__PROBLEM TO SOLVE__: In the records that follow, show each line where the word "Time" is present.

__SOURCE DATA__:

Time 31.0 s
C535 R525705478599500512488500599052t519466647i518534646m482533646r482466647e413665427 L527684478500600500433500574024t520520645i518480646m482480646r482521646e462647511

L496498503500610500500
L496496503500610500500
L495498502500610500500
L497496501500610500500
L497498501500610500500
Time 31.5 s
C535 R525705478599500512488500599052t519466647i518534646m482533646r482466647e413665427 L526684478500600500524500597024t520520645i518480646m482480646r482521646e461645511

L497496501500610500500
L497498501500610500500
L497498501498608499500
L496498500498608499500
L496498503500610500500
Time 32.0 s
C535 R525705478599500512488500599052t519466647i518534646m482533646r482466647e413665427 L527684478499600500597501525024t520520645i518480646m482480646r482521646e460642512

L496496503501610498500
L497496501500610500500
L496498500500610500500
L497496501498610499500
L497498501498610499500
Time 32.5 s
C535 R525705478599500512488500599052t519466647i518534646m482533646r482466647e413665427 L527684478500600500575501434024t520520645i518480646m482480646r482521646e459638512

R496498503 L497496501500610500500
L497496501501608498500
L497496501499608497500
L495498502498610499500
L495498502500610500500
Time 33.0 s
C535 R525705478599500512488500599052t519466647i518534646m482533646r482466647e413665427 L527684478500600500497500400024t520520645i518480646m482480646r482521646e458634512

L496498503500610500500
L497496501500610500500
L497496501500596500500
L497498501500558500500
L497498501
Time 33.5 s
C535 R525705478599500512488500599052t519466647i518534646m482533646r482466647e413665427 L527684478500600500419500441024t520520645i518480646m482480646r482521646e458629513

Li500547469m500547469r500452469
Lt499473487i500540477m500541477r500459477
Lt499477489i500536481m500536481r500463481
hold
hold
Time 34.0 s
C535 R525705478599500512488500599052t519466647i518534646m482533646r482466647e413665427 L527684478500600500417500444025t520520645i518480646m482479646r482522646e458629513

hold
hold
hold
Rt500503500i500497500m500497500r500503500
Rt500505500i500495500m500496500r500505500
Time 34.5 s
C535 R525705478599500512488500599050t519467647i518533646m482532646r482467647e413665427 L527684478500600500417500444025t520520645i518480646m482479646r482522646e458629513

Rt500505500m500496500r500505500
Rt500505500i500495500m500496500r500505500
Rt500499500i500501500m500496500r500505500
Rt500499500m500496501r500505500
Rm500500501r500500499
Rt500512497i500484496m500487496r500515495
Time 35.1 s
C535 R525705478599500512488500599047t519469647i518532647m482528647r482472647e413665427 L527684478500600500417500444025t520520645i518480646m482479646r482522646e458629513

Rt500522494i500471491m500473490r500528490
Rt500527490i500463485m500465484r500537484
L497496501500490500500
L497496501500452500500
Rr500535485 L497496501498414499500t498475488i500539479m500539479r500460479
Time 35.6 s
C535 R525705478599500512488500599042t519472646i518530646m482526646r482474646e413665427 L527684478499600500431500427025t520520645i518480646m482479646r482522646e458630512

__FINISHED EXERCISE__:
Time 31.0 s
Time 31.5 s
Time 32.0 s
Time 32.5 s
Time 33.0 s
Time 33.5 s
Time 34.0 s
Time 34.5 s
Time 35.1 s
Time 35.6 s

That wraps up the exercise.